Special treatment for some: Most refugee families in Idaho wait years to reunite with loved ones

Most Americans understand waiting as being stuck in slow-moving traffic or holding onto their shopping cart while standing in long lines at the store. But for many refugees, “waiting” depends on the whims of domestic politics, international relations, and a good dose of luck, magnifying their feeling of being stuck.
Immigration to the United States is a waiting game – it can take years, decades, even to receive immigration visas, to reunite with family, to receive asylum, to get green cards and then citizenship. More than 20,000 people had already been approved for refugee status when Trump took office, many of them with family already here in the U.S. and in Idaho. Now they too wait.
However, the Trump administration is resettling white South Africans now, just three months after floating the idea, essentially allowing them to jump the line in front of people already approved, thousands of whom had already booked their travel.

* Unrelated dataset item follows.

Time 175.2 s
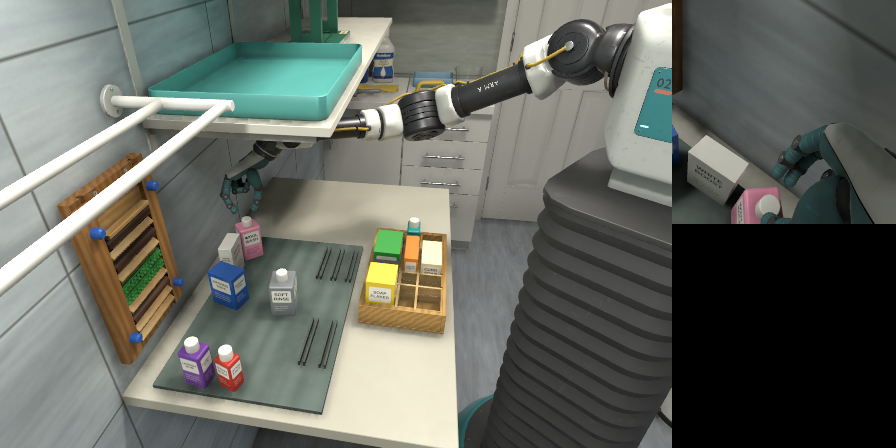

As a sociologist studying migration and refugee integration in the U.S., I have been conducting interviews on the impact of the 2021 Afghan evacuation – when tens of thousands of Afghan allies fled their country after the U.S. withdrawal and return of Taliban rule.

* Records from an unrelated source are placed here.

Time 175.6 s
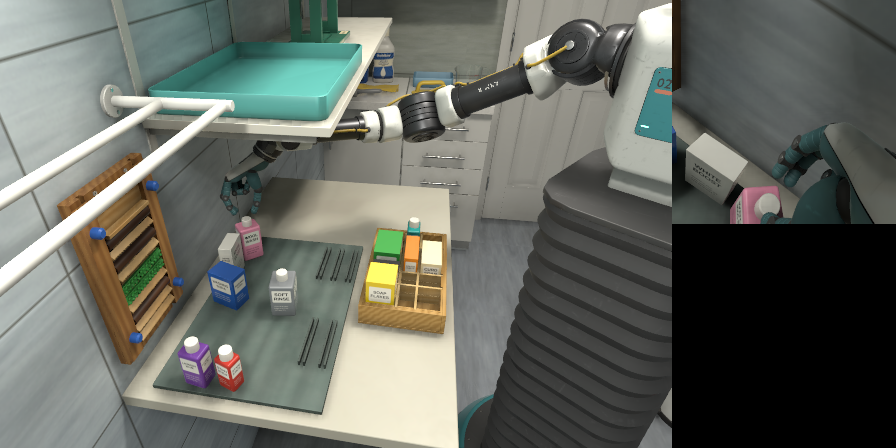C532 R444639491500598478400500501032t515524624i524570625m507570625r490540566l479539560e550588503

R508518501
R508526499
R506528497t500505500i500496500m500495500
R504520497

Many Afghans were able to resettle in the U.S., at first through humanitarian parole. Later, they had to apply for asylum to create a pathway to citizenship. However, due to the backlog with asylum cases, many were forced to apply for Temporary Protected Status to receive work permits. On the same day that a small group of white South Africans arrived, the administration canceled Temporary Protected Status for Afghan allies.
In my research, I have talked to many Afghan families and to people who work with the refugee community in Idaho. Many are still moving through pending asylum cases, years later, including one man I met named Muzar (a pseudonym).
Muzar came to the United States in November 2021 after former President Joe Biden withdrew U.S. troops from Afghanistan. Thousands of Afghans stood in lines for hours at the Kabul International Airport, desperately waiting to be evacuated. Muzar worked for the U.S. military, cleaning a military base, a critical service that made him a target, but did not qualify him for a Special immigrant Visa for Afghans who were connected to the U.S. military.
Now, his asylum case is still pending, as he tries to prove his service, as is the case for many. “Lack of proof” is a common theme for many service workers, which I describe in my own work on low-wage immigrant workers in the U.S.
They had tickets. A flight number. An arrival time. Then Trump’s executive order changed everything.
There are many youth and elderly women whom I regularly meet at the legal clinics in Boise. One such elderly person is Nurma (a pseudonym). She has been in the U.S. for 25 years and is still waiting for her daughter to join her.
The daughter had to flee Afghanistan with the rise of the Taliban and has been stuck in Pakistan for the last seven years, waiting on the visa petition her mom submitted. The legal clinics in Boise are led by attorneys working around the clock to help people like Muzar and Nurma file their asylum claims and reunite with their families. Week after week, many Afghans come seeking answers, and often the answers are elusive.
The waiting within the refugee system has become even more arduous since the Trump administration suspended the U.S. Refugee Admission Program on Jan. 20, his first day in office. Currently, more than 10,000 Afghans abroad, all of whom went through years-long background checks and have been approved, are waiting to be relocated to the U.S. Many are stranded in neighboring countries — Pakistan, Turkey, and Iran.
Yes, the U.S. immigration system is broken, but not in the way you may think. It should not take decades to reunite these Afghan families, torn apart by U.S. policy in Afghanistan. And it should not take one day for a new president to tear apart five decades of U.S. resettlement policy and undermine the family-based immigration system that has been in place since the 1960s.
If resettling white South Africans demonstrates anything, it’s that the U.S. refugee resettlement system is indeed a proper function of government that is capable of operating in an efficient and humane manner when given the proper resources.
Local refugee agencies plan to do what they do best and welcome newcomers to Idaho, but that should not come at the expense of the tens of thousands of other deserving people around the world, including our Afghan friends to whom we owe a high debt of gratitude.